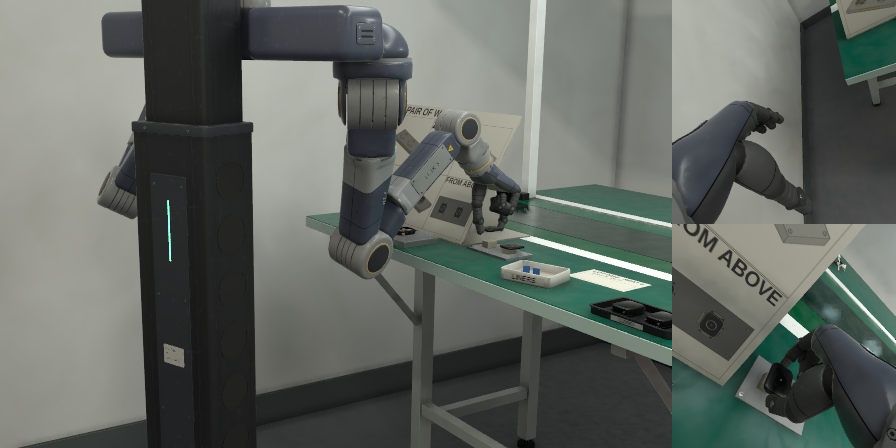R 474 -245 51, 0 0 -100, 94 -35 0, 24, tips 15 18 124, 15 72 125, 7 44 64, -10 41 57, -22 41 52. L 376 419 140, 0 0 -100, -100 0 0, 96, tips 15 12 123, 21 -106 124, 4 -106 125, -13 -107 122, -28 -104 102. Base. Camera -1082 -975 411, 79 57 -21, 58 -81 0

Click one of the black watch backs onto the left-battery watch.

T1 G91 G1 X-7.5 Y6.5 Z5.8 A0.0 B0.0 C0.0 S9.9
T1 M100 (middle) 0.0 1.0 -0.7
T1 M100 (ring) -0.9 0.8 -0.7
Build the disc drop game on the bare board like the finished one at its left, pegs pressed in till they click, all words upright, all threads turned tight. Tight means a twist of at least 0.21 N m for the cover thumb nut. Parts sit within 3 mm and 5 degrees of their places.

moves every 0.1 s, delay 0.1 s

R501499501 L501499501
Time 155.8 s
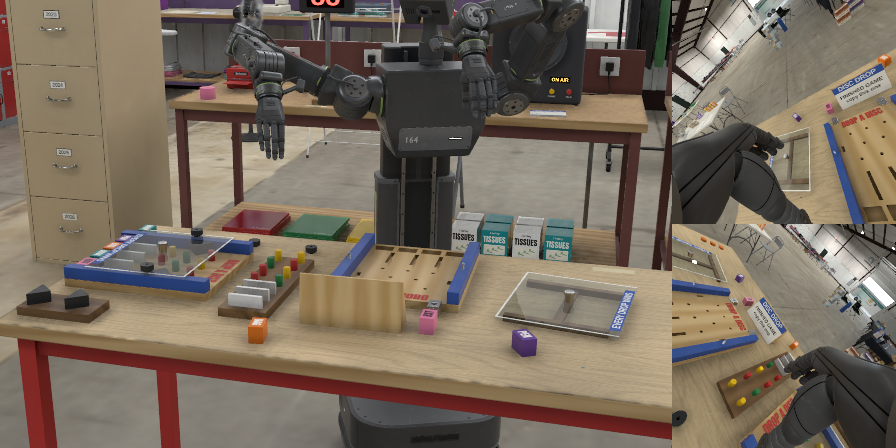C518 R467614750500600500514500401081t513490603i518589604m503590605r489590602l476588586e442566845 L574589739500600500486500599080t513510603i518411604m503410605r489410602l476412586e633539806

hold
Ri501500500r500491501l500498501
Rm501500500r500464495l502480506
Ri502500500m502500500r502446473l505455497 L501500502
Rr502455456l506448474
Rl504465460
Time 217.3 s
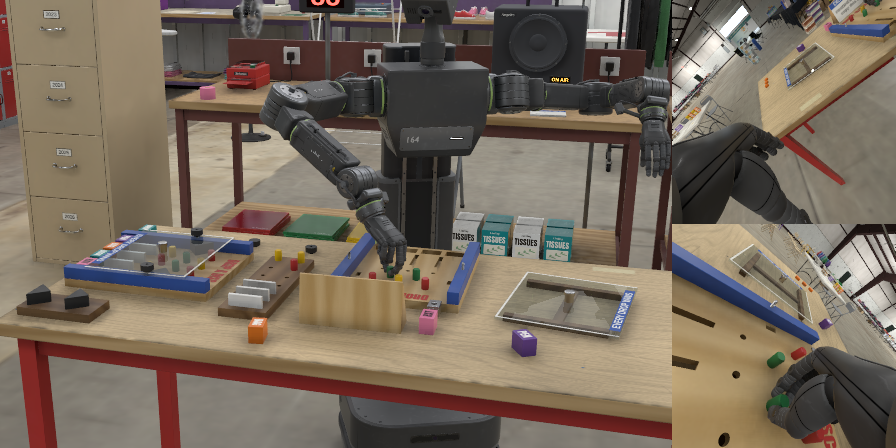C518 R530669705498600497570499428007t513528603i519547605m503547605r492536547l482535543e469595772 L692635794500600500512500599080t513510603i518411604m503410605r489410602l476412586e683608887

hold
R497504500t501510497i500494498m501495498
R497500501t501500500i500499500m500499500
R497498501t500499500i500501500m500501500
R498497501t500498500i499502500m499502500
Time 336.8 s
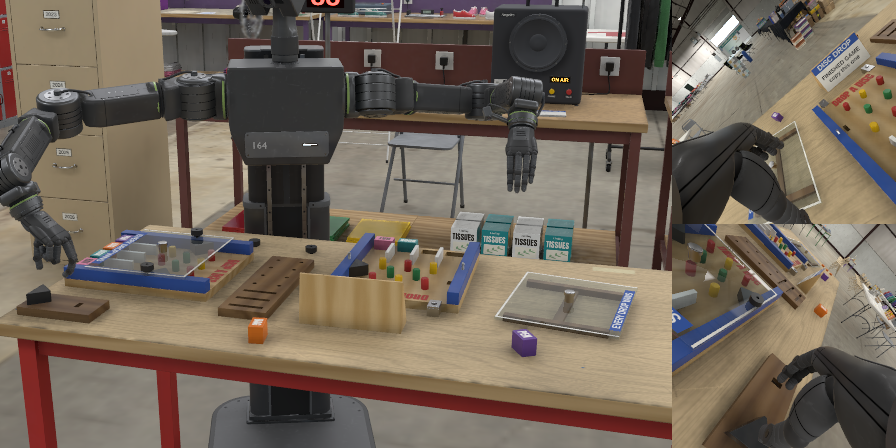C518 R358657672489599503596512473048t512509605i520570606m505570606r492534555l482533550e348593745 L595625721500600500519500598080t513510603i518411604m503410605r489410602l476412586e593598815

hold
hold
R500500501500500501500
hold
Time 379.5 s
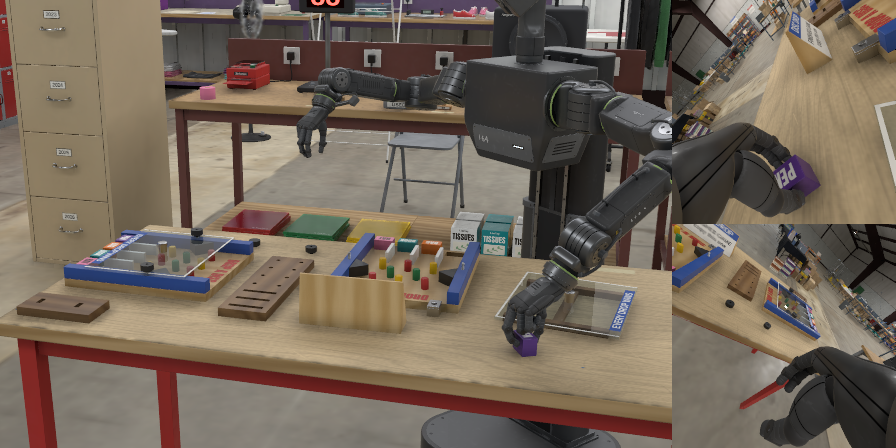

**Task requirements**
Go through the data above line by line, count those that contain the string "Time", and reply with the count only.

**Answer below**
4